Now the idea is no longer impossible. Perhaps five years from now my wife might be ready for a new adventure in a new place and I could split my time afterward between teaching and writing sweary history books. Probably not, but it’s no longer and impossibility.
Because I always admired the designation. I wanted to be Dr. James Fell, history professor, and I have no plans to either die or retire soon . . .
I was flunking out of school when I met my wife. She was a straight A student, and I hadn’t figured my thing out yet. Then I took a military history class with an awesome professor who was so entertaining and I said oh so this is my thing.
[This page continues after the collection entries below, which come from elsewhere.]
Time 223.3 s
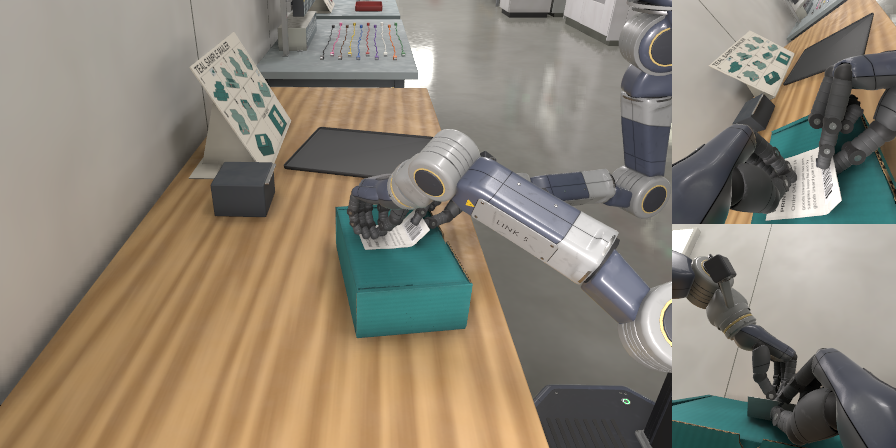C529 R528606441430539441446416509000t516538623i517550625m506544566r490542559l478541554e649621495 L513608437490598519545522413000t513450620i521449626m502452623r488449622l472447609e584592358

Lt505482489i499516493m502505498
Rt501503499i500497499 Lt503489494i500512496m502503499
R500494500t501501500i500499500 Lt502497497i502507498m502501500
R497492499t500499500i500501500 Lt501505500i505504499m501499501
I took as many history courses as I was allowed, including pleading my way into a graduate level one when I wasn’t even a graduate student, and sucked up to the right people and got into a master’s program that had 19 spots for 300 applicants. Only nine finished the program. Okay that was all pretty braggy I guess I’m trying to assure you I’m not some Wall Street Journal only got a BA and calls women with doctorates “kiddo” brainless troglodyte kind of history writer. Thanks for the money.
The thing I liked the most was telling the stories, and I think that’s why I did well. Sure the learning part was cool, but what drove my passion was taking what I’d learned and then turning around and transforming myriad bits of information into a compelling tale, just like that first history prof of mine did. In my thesis defense the first one on my committee to speak said, “I really enjoyed reading this.” It took the months of stress to that point and lowered it a notch.
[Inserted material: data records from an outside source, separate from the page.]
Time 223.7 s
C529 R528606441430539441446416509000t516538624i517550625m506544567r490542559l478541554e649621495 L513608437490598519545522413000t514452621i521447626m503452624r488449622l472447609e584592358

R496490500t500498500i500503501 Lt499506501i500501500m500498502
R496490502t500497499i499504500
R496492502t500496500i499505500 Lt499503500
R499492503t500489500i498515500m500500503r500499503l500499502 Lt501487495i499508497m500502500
Yes, I got drunk off my ass immediately afterward.
Last April 17 I was on a bike ride pondering my next book and not at all excited about any of the ideas I had, and that’s when the shit went down column popped into my head and I began it the next day. I haven’t written about fitness or behavior change since. It was one of those “holy shit moments” I wrote an entire book about. I was done with that stuff; history is my future.
So if one day, I expect at least five years from now, I announce I’m doing a PhD in history, don’t be completely surprised. Then my wife and I can be Dr. and Dr. Fell. Although if you’re having a heart attack, don’t look at me.